Anyone have a 1.5 server vs client vm comparison?

Scott Ellsworth · Feb 26, 2005

Hi, all.

I am looking for a very simple class with different performance
characteristics under 1.5.0 server than under 1.5.0 client. I am hoping
for perhaps a factor of two in speed, but I will take what I can get.

I have a few such microbenchmarks that varied under 1.4.x, but Sun seems
to have fixed up the 1.5 client vm, at least for these.

(Why, you ask? Because someone here contended that there are no
differences between the two now. I wanted to measure it myself.)

Scott

Kevin McMurtrie · Feb 26, 2005

Scott Ellsworth said:
Hi, all.

I am looking for a very simple class with different performance
characteristics under 1.5.0 server than under 1.5.0 client. I am hoping
for perhaps a factor of two in speed, but I will take what I can get.

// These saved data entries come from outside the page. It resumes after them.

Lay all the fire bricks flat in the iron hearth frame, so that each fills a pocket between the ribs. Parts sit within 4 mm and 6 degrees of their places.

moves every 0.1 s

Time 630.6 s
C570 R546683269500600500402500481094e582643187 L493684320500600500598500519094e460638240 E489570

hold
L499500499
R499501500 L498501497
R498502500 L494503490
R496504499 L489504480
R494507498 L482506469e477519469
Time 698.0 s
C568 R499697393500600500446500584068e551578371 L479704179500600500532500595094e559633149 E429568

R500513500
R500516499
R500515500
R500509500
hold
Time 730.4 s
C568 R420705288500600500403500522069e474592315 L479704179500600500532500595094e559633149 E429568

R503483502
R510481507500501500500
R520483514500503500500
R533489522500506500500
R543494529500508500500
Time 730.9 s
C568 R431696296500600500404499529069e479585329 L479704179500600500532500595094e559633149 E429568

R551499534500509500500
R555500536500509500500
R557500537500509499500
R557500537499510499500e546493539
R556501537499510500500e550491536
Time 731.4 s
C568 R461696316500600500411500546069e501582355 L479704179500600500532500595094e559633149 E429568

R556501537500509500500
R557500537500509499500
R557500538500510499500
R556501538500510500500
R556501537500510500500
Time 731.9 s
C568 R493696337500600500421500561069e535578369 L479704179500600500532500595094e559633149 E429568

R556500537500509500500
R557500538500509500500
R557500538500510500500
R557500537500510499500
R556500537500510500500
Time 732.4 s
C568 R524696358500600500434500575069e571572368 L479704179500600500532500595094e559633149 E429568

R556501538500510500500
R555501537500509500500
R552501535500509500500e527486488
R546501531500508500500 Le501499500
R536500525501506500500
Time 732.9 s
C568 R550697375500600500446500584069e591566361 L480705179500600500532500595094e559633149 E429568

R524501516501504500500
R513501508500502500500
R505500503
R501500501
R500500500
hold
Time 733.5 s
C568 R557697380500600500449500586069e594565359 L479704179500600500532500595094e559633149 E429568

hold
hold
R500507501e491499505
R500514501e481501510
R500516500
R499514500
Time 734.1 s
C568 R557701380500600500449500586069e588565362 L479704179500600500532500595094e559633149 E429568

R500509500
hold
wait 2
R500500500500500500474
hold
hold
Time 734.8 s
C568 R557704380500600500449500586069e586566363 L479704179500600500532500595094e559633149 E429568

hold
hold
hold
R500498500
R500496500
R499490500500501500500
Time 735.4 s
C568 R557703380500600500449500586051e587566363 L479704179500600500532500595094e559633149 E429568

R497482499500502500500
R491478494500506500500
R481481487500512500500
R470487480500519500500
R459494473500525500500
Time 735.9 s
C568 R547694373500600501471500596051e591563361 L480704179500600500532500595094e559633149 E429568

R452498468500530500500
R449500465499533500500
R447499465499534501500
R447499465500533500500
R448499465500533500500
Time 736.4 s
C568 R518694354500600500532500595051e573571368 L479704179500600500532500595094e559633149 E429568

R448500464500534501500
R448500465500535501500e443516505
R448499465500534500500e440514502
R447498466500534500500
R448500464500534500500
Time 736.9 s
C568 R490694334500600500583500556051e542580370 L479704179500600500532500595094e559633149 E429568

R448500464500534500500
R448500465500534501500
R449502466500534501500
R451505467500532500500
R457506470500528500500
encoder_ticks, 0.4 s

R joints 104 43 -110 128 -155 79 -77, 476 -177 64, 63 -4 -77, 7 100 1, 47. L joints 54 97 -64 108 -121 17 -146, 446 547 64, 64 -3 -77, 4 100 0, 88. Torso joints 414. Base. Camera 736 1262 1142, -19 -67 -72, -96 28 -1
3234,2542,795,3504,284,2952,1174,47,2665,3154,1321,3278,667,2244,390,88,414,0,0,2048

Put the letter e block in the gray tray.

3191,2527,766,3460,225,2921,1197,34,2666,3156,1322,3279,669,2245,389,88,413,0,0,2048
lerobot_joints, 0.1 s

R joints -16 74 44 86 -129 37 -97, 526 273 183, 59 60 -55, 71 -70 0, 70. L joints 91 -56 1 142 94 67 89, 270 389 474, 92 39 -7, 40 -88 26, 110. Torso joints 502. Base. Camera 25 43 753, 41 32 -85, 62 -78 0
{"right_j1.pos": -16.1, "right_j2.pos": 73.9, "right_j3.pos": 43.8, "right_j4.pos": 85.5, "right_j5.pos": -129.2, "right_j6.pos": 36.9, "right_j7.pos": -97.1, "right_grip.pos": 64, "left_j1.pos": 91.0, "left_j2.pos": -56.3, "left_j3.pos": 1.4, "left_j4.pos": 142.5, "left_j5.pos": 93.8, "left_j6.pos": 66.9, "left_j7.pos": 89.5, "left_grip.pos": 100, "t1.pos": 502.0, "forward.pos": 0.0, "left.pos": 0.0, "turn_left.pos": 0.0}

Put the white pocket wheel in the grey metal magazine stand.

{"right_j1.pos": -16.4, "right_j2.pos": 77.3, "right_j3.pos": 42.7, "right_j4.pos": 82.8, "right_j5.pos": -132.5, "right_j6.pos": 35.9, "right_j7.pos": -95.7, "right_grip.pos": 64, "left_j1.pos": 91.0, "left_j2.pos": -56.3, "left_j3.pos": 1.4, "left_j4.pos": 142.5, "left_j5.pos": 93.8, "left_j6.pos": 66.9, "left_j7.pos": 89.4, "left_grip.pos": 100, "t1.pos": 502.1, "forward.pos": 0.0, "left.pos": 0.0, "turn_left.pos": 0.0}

I have a few such microbenchmarks that varied under 1.4.x, but Sun seems
to have fixed up the 1.5 client vm, at least for these.

(Why, you ask? Because someone here contended that there are no
differences between the two now. I wanted to measure it myself.)

Scott

As far as I've seen, the only _performance_ difference is during HotSpot
compilation. The final performance is the same. Which is better
depends on whether your code has hot spots or an broad distribution of
activity. You can play with these:

-XX:CICompilerCount=n
Sets the maximum concurrent compilations. My extensive testing shows
that 1.4.2 and 1.5.0 HotSpot aren't thread safe so increasing this
number rapidly increases the risk of a HotSpot crash. Java 1.5.0 is
especially prone to crashing on transitions from high CPU load to low
CPU load because it queues up methods to be compiled during idle time.

-XX:CompileThreshold=n
Controls how many times a method is executed before compiling or
re-optimizing. Don't set this too low or you'll waste lots of memory
and CPU time compiling startup code, static initializers, and exception
handlers. Even 50000 isn't too high for very large apps.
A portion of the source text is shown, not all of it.